Qual considera ser a mais importante consequência, para si e para a escola/região onde ensina, de ter ganho o Global Teacher Prize Portugal?

Para mim, é o reforço de uma cumplicidade que tenho construído com os meus alunos. Para a minha escola e para a minha região é a alegria genuína que me transmitem por o professor do ano pertencer a esta escola, a este agrupamento, a este concelho, a este distrito. Existe um regozijo autêntico que desenha um sorriso no rosto dos meus colegas, pais, pessoal não docente e alunos. E isso ilumina-nos os dias.

Qual considera ser o impacto do Global Teacher Prize nas escolas e no ensino em Portugal?

Falar de educação pela positiva. Dar a conhecer o que se faz por essas escolas todas do país. Recordar que se todo o país funcionasse tão bem e tão eticamente como se funciona em qualquer escola deste país, muito bem andaria o mundo. Fora da escola ninguém quer saber da tua auto-estima para nada. Isso não acontece dentro de uma escola. Sinto que a Mentes Empreendedoras, entidade que organiza o Global Teacher Prize, sabe exactamente o caminho que percorre, tem os pés bem assentes no chão e quer acompanhar o voo em que singram muitos alunos, escolas e professores. Fala-se muito de educação e os mais falazes são aqueles que não entram numa escola há décadas e julgam que a escola não evoluiu. É um erro crasso. A escola é provavelmente a instituição que mais se adaptou aos novos tempos, sobretudo quando a comparamos com outros sistemas da administração pública.

Se tivesse possibilidade de voltar atrás no seu percurso profissional, faria algo de forma diferente?

Assim, de repente, sim, teria adoptado esta conduta logo no meu primeiro dia de aulas. Mas como não sei se conseguiria chegar a estas conclusões sem os meus demorados anos de carreira, é risível falar do que podia ter sido. Foi como foi.
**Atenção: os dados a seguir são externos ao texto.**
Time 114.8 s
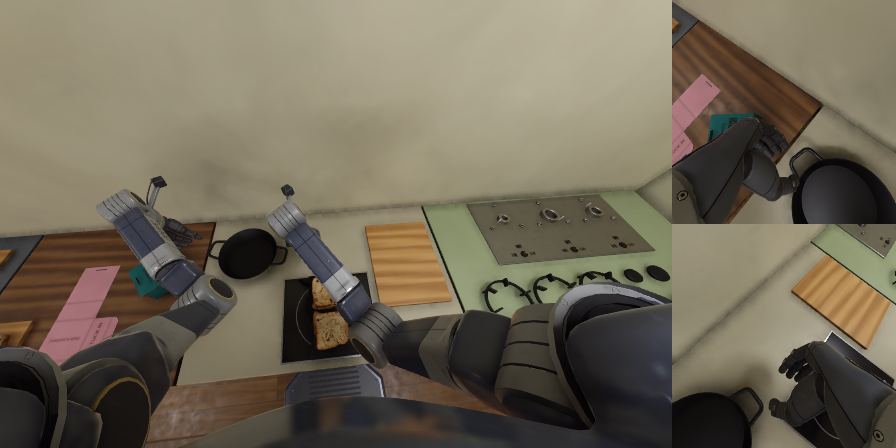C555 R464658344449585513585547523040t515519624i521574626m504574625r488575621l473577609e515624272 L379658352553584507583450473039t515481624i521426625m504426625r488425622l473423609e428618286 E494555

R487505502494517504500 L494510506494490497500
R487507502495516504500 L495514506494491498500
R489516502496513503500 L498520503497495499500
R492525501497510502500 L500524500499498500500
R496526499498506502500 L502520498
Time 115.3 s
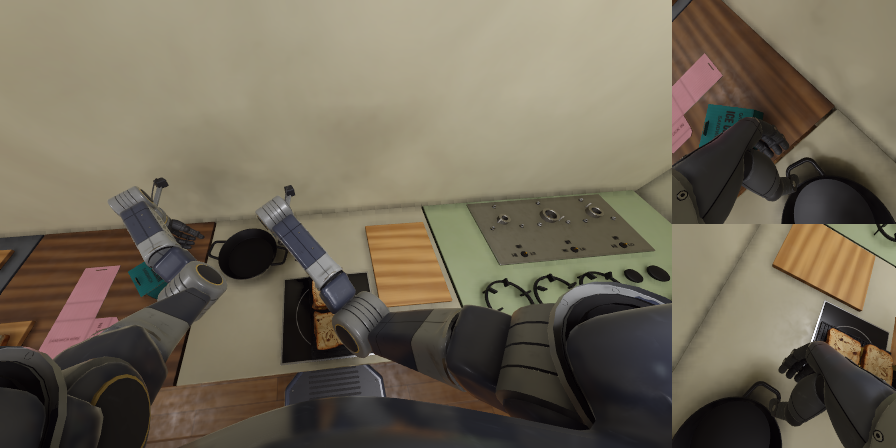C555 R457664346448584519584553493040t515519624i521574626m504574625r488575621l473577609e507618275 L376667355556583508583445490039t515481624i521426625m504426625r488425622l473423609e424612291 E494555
Não sou muito de pensar que “se cá nevasse, fazia-se cá ski”.

Que conselho daria a quem está hoje ou pretende iniciar a sua carreira no ensino da História?
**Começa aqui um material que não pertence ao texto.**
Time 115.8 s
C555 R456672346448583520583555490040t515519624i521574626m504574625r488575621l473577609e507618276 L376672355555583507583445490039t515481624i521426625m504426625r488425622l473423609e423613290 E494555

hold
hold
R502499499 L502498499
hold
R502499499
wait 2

Que está no centro do mundo. A depreciação que a História conhece hoje, amarrada que vai estando a discursos políticos que pretendem transformá-la de novo num veículo conveniente para mercadorias políticas com um prazo de validade há muito ultrapassado, é o principal desafio dos estudantes e divulgadores da História. O Sting diz numa canção maravilhosa que “History will teach us nothing”. E essa visão precisa ser bem conhecida e divulgada. A história não nos ensina nada porque ela ensina-nos absolutamente tudo. A História é o primeiro palco do pensamento político. Sempre foi. Quando há uma mudança de regime político, os livros de história são os primeiros a serem revistos. Estudar história de forma científica é fazer o fact checking dos quotidianos. Nós, historiadores, somos oficiais do escrutínio da verdade. Com todas as limitações que temos e que são menos do que as que se julga, conseguimos distinguir o homem do rapaz, reconhecer a verborreia, desmontar hipóteses e descortinar a sensatez e solidez das teorias. Nesse sentido, conhecer história é uma bóia de salvação contra o atrevimento característico da ignorância.

Que medidas implementaria para melhorar o sistema de ensino em Portugal?
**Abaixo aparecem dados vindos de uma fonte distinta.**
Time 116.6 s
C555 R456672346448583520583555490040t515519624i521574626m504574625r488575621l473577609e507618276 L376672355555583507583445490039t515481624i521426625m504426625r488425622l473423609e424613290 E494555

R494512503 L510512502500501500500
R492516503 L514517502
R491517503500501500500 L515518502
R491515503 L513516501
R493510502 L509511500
Não se responde a uma pergunta destas sem vagar. Mas posso dizer o seguinte: a escola não serve para preparar pessoas para o mercado de trabalho. A escola serve para criar cidadãos livres e cultos. É isso, de resto, que o mercado de trabalho cada vez mais procura. Dêem-lhes arte, obriguem-nos ao pensamento crítico, imponham obra em vez de conversa, mais laboratório e menos púlpito, mais exegese mediática e menos reprodução indolente, menos exames e mais viagens, mais Antiguidade e menos frivolidade, produzam instâncias de criatividade e de acção e verão o que os jovens farão pelo nosso país, pelo nosso mundo. Garanto-vos que eles farão o que todos desejamos que façam. Serem bem melhores do que nós somos.

As sugestões de Rui Correia:

Livros: Mário de Sá-Carneiro e Fernando Pessoa, Antero de Quental e Eça de Queiroz – ler tudo.

Música: Dirty Loops, Dave Weckl, Snarky Puppy, Hiromi, Vulfpeck – ouvir tudo.

Projectos: Sair de casa. Ir à procura de amigos antigos. Parar tudo. Brincar com os filhos. Fazer periodicamente figura de urso. Não temer o ridículo.